Last Updated on December 14, 2022 by Prepbytes ### Introduction

One of the most crucial data structures to learn while preparing for interviews is the linked list. In a coding interview, having a thorough understanding of Linked Lists might be a major benefit.

### Problem Statement

In this problem, we are given a binary tree, and we have to convert it to a doubly linked list.

### Problem Statement Understanding

Let’s try to understand the problem statement with the help of examples.

Let’s assume that the given binary tree is: • According to the problem statement, we need to convert this given binary tree to a doubly linked list.
• After converting the given tree to a doubly linked list, our doubly linked list will look like: Taking another example, if the given binary tree is: • Then, in this case, our doubly linked list will be: Now, I think from the above examples, the problem statement is clear. Let’s see how we can approach it.

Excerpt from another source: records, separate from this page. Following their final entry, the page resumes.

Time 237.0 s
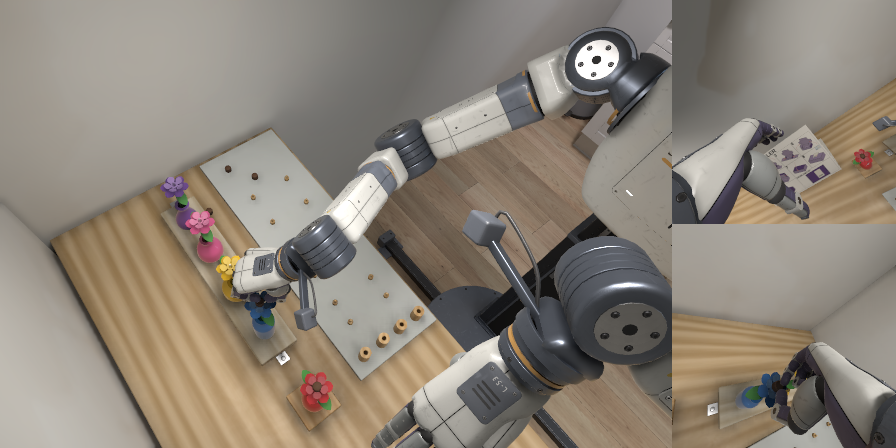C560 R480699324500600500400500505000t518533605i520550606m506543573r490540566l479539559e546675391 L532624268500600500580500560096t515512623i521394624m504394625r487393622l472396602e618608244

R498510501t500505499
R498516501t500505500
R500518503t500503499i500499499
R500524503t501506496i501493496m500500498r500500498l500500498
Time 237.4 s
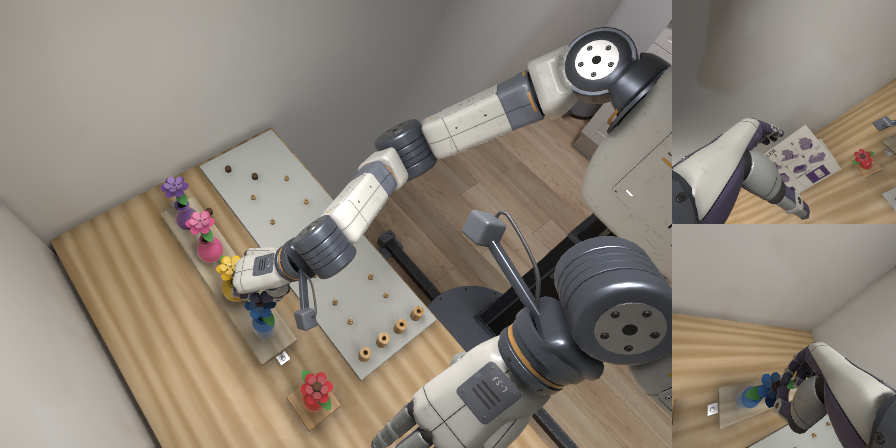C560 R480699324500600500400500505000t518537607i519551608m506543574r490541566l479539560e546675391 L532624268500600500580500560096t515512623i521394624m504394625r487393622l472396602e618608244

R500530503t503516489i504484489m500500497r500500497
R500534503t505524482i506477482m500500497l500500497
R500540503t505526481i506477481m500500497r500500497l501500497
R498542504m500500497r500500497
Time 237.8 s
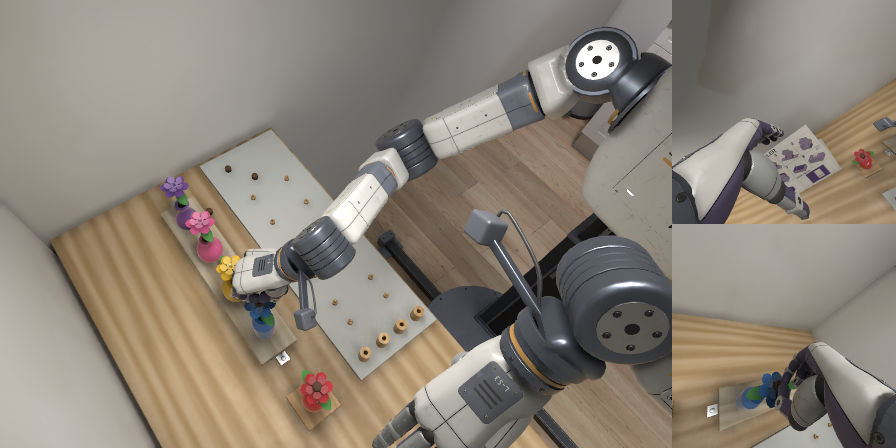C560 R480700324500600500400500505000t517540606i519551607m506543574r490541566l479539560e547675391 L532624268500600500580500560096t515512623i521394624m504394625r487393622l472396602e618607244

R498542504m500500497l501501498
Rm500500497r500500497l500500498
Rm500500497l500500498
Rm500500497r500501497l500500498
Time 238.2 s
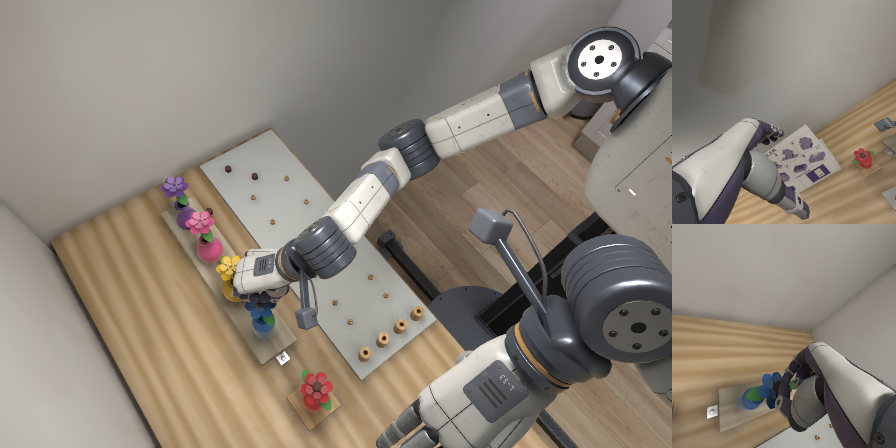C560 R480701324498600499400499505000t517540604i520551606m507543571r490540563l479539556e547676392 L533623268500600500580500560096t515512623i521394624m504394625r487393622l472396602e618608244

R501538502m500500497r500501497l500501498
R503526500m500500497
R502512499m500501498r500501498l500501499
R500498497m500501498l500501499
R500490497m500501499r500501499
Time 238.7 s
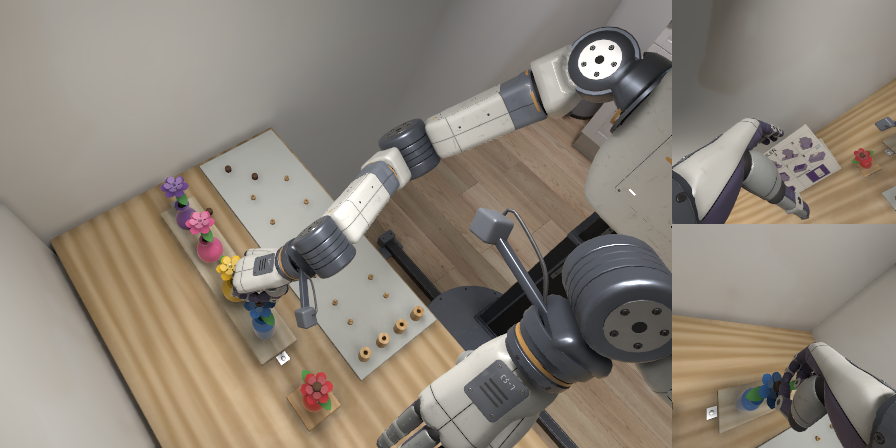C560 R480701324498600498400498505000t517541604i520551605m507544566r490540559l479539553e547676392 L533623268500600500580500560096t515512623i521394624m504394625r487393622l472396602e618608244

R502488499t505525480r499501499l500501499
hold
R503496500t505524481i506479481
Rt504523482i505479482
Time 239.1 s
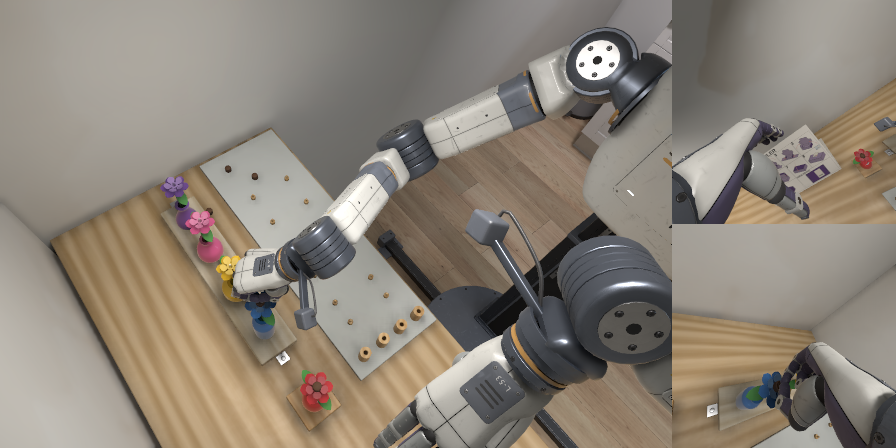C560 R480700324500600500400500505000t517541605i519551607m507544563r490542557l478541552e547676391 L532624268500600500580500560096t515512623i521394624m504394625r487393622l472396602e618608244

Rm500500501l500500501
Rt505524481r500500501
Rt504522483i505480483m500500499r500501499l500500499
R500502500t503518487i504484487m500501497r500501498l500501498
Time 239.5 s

Before moving to the approach section, try to think about how you can approach this problem.

• If stuck, no problem, we will thoroughly see how we can approach this problem in the next section.

Before moving on further, let’s see some helpful observations, which will help us to approach this problem.

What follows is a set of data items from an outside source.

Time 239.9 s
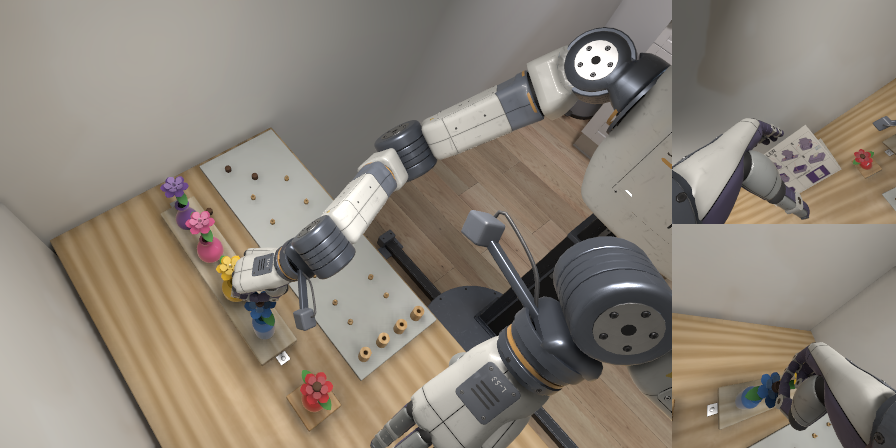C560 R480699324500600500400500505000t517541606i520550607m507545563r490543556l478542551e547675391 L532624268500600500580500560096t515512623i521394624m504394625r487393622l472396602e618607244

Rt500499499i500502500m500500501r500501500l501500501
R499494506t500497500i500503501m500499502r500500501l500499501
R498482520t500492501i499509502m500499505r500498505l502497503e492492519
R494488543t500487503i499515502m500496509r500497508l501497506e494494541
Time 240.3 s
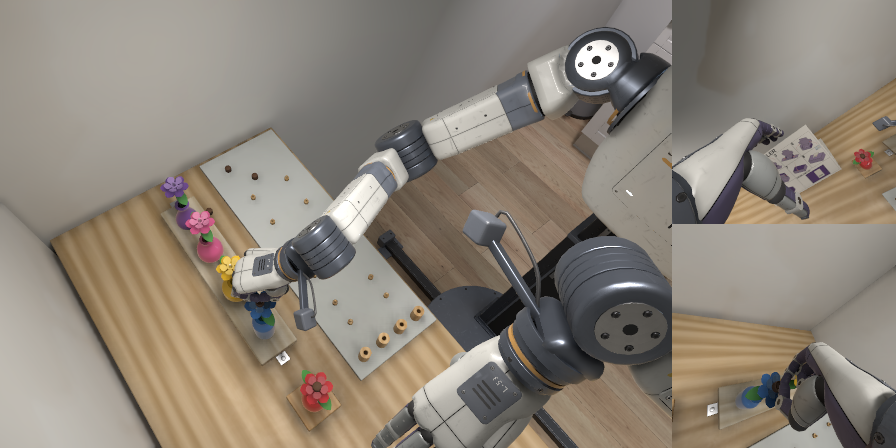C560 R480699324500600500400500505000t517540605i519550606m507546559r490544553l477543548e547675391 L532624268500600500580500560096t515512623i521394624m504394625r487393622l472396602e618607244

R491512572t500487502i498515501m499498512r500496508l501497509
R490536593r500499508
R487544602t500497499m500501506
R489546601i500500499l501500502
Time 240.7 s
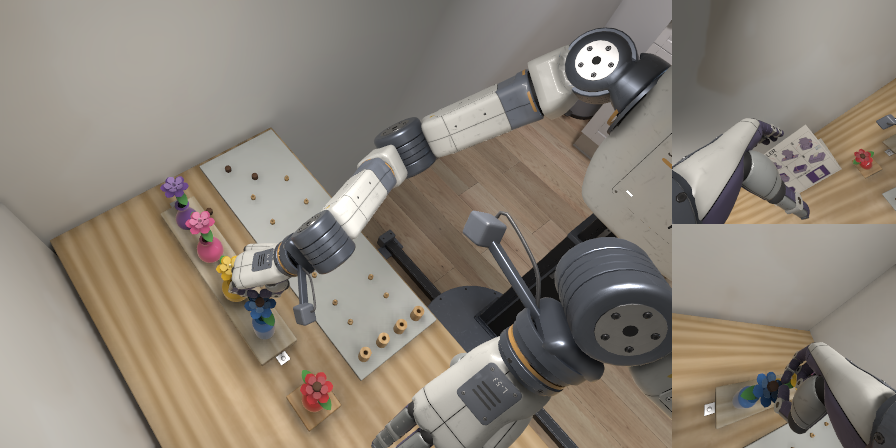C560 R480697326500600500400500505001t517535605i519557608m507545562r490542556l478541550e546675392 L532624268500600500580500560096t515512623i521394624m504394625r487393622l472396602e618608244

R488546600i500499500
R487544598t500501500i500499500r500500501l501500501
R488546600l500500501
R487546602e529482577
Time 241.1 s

Let’s name every node to check its relative position in the binary tree and doubly linked list. In the binary tree, we can observe that:

• The root node is A, which has B as its left child and C as its right child.
• B has D as its left child and E as its right child.
• C has F as its left child and G as its right child.

In the converted doubly linked list, we can observe that:

• Node B has D as its previous node, which was its left child in the binary tree, and E as its next node, which was its right child in the binary tree.
• Node C has F as its previous node, which was its left child in the binary tree, and G as its next node, which was its right child in the binary tree.

So, from the above observations, you might think that we can just make the previous pointer of a node point to its left child and the next pointer point to its right child.

• Yes, that is partially true because, as you can see the node A has B as its left child, but its previous pointer is pointing to E in the doubly linked list.

Another observation here is that all the nodes in the left subtree rooted at a node lie on the left side of the node in the list. Similarly, all the nodes in the right subtree rooted at a node lie on the right side of the node in the list.

• We can achieve this using inorder traversal of the tree.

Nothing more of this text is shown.